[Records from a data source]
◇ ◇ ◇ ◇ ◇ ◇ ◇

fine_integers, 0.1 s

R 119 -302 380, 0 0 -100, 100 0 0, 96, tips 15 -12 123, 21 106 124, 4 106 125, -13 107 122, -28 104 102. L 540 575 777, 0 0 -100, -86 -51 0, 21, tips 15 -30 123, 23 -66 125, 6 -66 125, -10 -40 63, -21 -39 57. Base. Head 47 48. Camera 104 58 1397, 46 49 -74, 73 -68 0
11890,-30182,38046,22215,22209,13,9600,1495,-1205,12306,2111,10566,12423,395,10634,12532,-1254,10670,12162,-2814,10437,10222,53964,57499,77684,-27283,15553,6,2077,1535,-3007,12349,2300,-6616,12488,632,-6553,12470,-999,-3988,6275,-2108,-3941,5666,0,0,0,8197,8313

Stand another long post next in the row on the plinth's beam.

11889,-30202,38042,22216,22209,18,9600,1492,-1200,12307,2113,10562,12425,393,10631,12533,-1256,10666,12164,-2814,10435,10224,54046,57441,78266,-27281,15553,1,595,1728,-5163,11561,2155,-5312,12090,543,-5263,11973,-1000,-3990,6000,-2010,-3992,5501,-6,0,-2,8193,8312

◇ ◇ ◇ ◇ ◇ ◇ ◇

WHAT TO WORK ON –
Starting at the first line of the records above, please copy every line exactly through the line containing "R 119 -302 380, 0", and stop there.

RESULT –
fine_integers, 0.1 s

R 119 -302 380, 0 0 -100, 100 0 0, 96, tips 15 -12 123, 21 106 124, 4 106 125, -13 107 122, -28 104 102. L 540 575 777, 0 0 -100, -86 -51 0, 21, tips 15 -30 123, 23 -66 125, 6 -66 125, -10 -40 63, -21 -39 57. Base. Head 47 48. Camera 104 58 1397, 46 49 -74, 73 -68 0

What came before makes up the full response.